Whoa: Nationals Reportedly Acquire Doug Fister from the Tigers – Considerable Implications Here (UPDATE)
This offseason is seriously going to be full of exciting trades, isn’t it?
According to Chris Cotillo, and later confirmed by Ken Rosenthal (does someone have a job offer lined up for Cotillo yet?), the Washington Nationals have picked up their front-end arm in the form of Doug Fister, coming over from the Detroit Tigers. The return is not yet known, but it’s going to be steep.
The Nationals have been in the market for a big-time arm for a while now, and the Tigers have been looking to trade an arm, but I don’t think anyone saw this particular trade coming. Fister, 29, is under control for two more seasons, and has been fantastic since coming to the Tigers back in 2011, by way of the Mariners (WAR the last three years: 5.2, 3.5, 4.6 – dude is legit). The Tigers were instead believed to be shopping Rick Porcello, or, to a lesser extent, Max Scherzer (who is a free agent after 2014).
The implications here are manyfold, and they mostly relate to Jeff Samardzija.
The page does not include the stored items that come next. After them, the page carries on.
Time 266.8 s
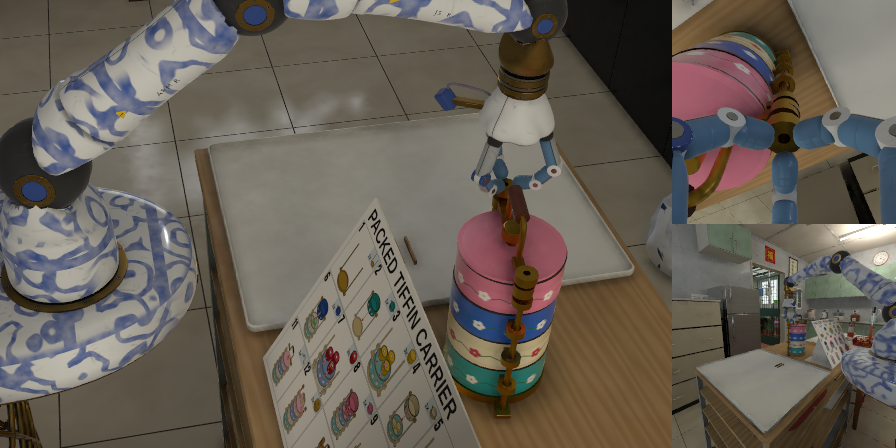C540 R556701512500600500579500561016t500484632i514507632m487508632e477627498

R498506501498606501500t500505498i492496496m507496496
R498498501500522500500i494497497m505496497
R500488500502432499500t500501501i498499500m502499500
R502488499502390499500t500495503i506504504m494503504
First – and not related to Samardzija – the Nationals are out of the market for another arm, meaning they won’t be signing any free agent starters. Second – and related to Samardzija – the Nationals are out of the market for another arm, meaning they won’t be trading for Samardzija.
Getting to a more nuanced level, the impact to the Samardzija market is interesting here. On the one hand, the Cubs lose the Nationals as a possibility (if they’re looking to trade Samardzija, that is), and there was a plausible connection there. On the other hand, Porcello and Scherzer are now off of the market, meaning that the competition has decreased. I’m thinking this is a net positive for the Samardzija market.
Once we learn the return in the deal, the impact on a Samardzija trade could be even more significant here, given the parallels in Fister’s and Samardzija’s value (big righties with two years of control and great peripherals – though Samardzija is a year younger). So, I suppose when I said the return “is going to be steep,” I meant to say: “Let’s hope it’s steep.”
UPDATE (7:25pm): Early indications suggest an extremely, shockingly weak package. So I’m not even going to share them, because there’s no way the return is this small. *inserts fingers in ears, closes eyes*
UPDATE 2 (7:33pm): With the Nationals announcing the trade, I’ve got to open my eyes and unplug the ears. It’s Fister for meh utility infielder Steve Lombardozzi, decent young reliever Ian Krol, and organizational top ten pitching prospect Robbie Ray. That’s it. I am without speech. There should have been 28 – literally 28 – other teams lining up to blow that offer out of the water. Is there something wrong with Fister that we’re not aware of? If not, the expected return in any Samardzija deal just took a considerable dive. Fister is arguably better than Samardzija, and he just netted the Tigers a worse package than the Cubs got for two months of Matt Garza.
UPDATE 3 (8:44pm): This is going to vex my entire night. I’m trying to contextualize this package in Cubs terms. It’s not a perfect overlay, but something like Junior Lake, Justin Grimm, and Kyle Hendricks. That’s the range you’re looking at for that Nationals package, which got them two years of a cost-controlled starter who put up the 9th highest WAR total for starting pitchers *in all of baseball* over the past three years. I can’t recall a worse trade in recent memory. Here’s hoping that it’s so bad – and perceived by everyone to be so bad – that it has no impact on the trade value of Samardzija. Not because I want the Cubs to trade him, mind you. But I’d like them to have options that look a hell of a lot better than that Nats package.